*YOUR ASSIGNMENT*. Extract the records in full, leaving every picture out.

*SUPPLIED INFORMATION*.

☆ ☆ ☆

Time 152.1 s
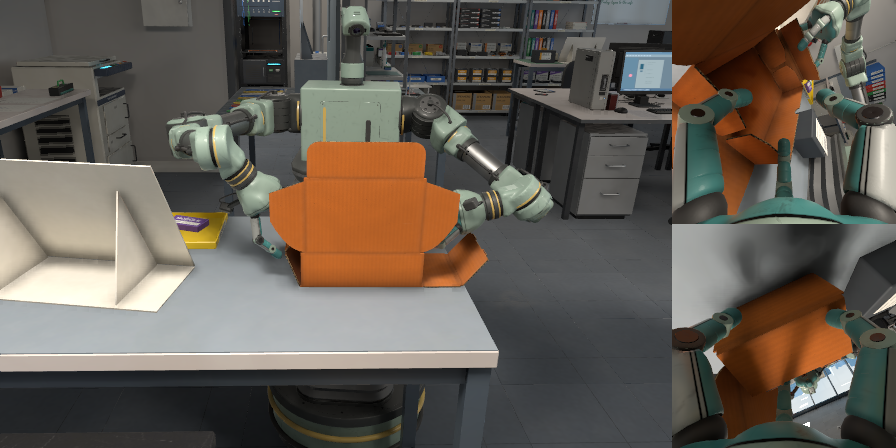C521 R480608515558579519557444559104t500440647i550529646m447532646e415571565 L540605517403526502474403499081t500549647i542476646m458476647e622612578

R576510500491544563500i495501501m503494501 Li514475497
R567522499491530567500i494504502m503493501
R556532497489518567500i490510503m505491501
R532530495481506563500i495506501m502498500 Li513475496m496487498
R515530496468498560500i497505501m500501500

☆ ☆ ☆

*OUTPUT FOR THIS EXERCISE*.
Time 152.1 s
C521 R480608515558579519557444559104t500440647i550529646m447532646e415571565 L540605517403526502474403499081t500549647i542476646m458476647e622612578

R576510500491544563500i495501501m503494501 Li514475497
R567522499491530567500i494504502m503493501
R556532497489518567500i490510503m505491501
R532530495481506563500i495506501m502498500 Li513475496m496487498
R515530496468498560500i497505501m500501500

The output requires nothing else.